On the Homomorphic Properties of Kyber and McEliece with Application to Post-Quantum Private Set Intersection

Crystals-Kyber and Classic-McEliece are two prominent post-quantum key encapsulation mechanisms (KEMs) designed to address the challenges posed by quantum computing to classical cryptographic schemes. While the former has been standardized by the National Institute of Standards and Technology (NIST), the latter is well-known for its exceptional robustness and as one of the finalists of the fourth round of post-quantum cryptography standardization. Private set intersection (PSI) is a privacy-preserving technique that enables two parties, each possessing a dataset, to compute the intersection of their sets without revealing anything else.
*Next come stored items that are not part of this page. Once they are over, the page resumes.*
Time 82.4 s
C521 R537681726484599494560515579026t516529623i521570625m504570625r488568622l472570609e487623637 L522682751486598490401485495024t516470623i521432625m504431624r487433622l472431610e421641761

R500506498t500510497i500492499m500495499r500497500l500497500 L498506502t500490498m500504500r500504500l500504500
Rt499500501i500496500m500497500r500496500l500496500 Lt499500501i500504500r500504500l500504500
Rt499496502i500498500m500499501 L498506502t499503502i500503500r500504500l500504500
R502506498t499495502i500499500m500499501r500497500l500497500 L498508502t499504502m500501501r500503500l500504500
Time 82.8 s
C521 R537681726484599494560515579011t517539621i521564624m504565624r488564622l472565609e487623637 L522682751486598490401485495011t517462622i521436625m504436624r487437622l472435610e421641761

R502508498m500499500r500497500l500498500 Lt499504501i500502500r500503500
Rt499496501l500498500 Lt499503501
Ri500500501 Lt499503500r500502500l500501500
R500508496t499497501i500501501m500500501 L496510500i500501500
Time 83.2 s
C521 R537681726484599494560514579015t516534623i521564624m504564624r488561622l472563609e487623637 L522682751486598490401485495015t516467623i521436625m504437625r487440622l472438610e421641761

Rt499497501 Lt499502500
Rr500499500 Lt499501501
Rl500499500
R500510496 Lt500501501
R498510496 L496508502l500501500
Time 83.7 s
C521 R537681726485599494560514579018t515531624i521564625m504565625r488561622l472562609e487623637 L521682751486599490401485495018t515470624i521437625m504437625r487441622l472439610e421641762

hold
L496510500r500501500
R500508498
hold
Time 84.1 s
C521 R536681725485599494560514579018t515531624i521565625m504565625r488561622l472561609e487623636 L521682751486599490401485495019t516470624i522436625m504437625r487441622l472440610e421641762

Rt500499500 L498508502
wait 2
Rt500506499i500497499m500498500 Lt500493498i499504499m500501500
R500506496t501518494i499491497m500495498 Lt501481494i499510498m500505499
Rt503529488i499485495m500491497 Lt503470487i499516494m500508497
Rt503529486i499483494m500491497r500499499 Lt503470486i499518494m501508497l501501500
This can be achieved thanks to homomorphic encryption (HE), which allows computations on encrypted data. In this paper, firstly, we study Kyber and McEliece, apart from being KEMs, as post-quantum public key encryption (PKE), and examine their homomorphic properties. Secondly, we design two different two-party PSI protocols that utilize the homomorphic capabilities of Kyber and McEliece. Thirdly, a practical performance evaluation under NIST’s security levels 1, 3, and 5 is conducted, focusing on three key metrics: storage overhead, communication overhead, and computation cost. Insights indicate that the Kyber-based PSI Protocol, which utilizes the multiplicative homomorphic property, is secure but less efficient. In contrast, the McEliece-based PSI protocol, while efficient in practice, raises concerns regarding its security as a homomorphic encryption scheme.